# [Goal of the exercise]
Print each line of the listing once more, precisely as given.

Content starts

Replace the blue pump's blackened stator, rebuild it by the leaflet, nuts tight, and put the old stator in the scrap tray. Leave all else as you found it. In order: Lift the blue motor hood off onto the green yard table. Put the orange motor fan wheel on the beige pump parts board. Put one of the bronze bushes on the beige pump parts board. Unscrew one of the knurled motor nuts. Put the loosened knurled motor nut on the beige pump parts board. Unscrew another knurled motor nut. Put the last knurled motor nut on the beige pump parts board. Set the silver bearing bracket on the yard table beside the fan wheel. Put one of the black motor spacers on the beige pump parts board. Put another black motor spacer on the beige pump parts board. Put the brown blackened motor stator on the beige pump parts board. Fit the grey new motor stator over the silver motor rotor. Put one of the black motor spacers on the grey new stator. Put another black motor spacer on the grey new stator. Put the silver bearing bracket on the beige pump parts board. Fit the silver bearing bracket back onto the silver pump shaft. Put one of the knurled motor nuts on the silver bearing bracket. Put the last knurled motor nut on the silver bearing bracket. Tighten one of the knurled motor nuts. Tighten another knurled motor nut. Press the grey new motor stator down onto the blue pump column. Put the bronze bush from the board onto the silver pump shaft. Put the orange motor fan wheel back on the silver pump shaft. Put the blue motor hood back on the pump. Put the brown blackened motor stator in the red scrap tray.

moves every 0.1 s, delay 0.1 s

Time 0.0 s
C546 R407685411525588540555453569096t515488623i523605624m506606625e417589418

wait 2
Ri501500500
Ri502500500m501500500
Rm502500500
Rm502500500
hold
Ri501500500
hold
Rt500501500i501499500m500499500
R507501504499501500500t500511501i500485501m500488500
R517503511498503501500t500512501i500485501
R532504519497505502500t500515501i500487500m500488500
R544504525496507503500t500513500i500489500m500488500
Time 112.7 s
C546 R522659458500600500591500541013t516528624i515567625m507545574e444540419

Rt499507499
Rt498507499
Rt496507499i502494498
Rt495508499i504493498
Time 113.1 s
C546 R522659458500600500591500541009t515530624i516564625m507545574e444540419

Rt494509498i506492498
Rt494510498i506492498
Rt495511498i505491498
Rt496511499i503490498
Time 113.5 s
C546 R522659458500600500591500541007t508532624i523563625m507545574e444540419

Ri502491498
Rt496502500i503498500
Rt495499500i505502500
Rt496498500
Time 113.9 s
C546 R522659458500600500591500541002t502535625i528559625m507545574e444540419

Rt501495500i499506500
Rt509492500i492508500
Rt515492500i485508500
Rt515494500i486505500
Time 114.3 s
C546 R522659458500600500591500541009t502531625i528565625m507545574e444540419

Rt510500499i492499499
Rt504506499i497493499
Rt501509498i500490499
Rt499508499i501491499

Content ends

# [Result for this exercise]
Replace the blue pump's blackened stator, rebuild it by the leaflet, nuts tight, and put the old stator in the scrap tray. Leave all else as you found it. In order: Lift the blue motor hood off onto the green yard table. Put the orange motor fan wheel on the beige pump parts board. Put one of the bronze bushes on the beige pump parts board. Unscrew one of the knurled motor nuts. Put the loosened knurled motor nut on the beige pump parts board. Unscrew another knurled motor nut. Put the last knurled motor nut on the beige pump parts board. Set the silver bearing bracket on the yard table beside the fan wheel. Put one of the black motor spacers on the beige pump parts board. Put another black motor spacer on the beige pump parts board. Put the brown blackened motor stator on the beige pump parts board. Fit the grey new motor stator over the silver motor rotor. Put one of the black motor spacers on the grey new stator. Put another black motor spacer on the grey new stator. Put the silver bearing bracket on the beige pump parts board. Fit the silver bearing bracket back onto the silver pump shaft. Put one of the knurled motor nuts on the silver bearing bracket. Put the last knurled motor nut on the silver bearing bracket. Tighten one of the knurled motor nuts. Tighten another knurled motor nut. Press the grey new motor stator down onto the blue pump column. Put the bronze bush from the board onto the silver pump shaft. Put the orange motor fan wheel back on the silver pump shaft. Put the blue motor hood back on the pump. Put the brown blackened motor stator in the red scrap tray.

moves every 0.1 s, delay 0.1 s

Time 0.0 s
C546 R407685411525588540555453569096t515488623i523605624m506606625e417589418

wait 2
Ri501500500
Ri502500500m501500500
Rm502500500
Rm502500500
hold
Ri501500500
hold
Rt500501500i501499500m500499500
R507501504499501500500t500511501i500485501m500488500
R517503511498503501500t500512501i500485501
R532504519497505502500t500515501i500487500m500488500
R544504525496507503500t500513500i500489500m500488500
Time 112.7 s
C546 R522659458500600500591500541013t516528624i515567625m507545574e444540419

Rt499507499
Rt498507499
Rt496507499i502494498
Rt495508499i504493498
Time 113.1 s
C546 R522659458500600500591500541009t515530624i516564625m507545574e444540419

Rt494509498i506492498
Rt494510498i506492498
Rt495511498i505491498
Rt496511499i503490498
Time 113.5 s
C546 R522659458500600500591500541007t508532624i523563625m507545574e444540419

Ri502491498
Rt496502500i503498500
Rt495499500i505502500
Rt496498500
Time 113.9 s
C546 R522659458500600500591500541002t502535625i528559625m507545574e444540419

Rt501495500i499506500
Rt509492500i492508500
Rt515492500i485508500
Rt515494500i486505500
Time 114.3 s
C546 R522659458500600500591500541009t502531625i528565625m507545574e444540419

Rt510500499i492499499
Rt504506499i497493499
Rt501509498i500490499
Rt499508499i501491499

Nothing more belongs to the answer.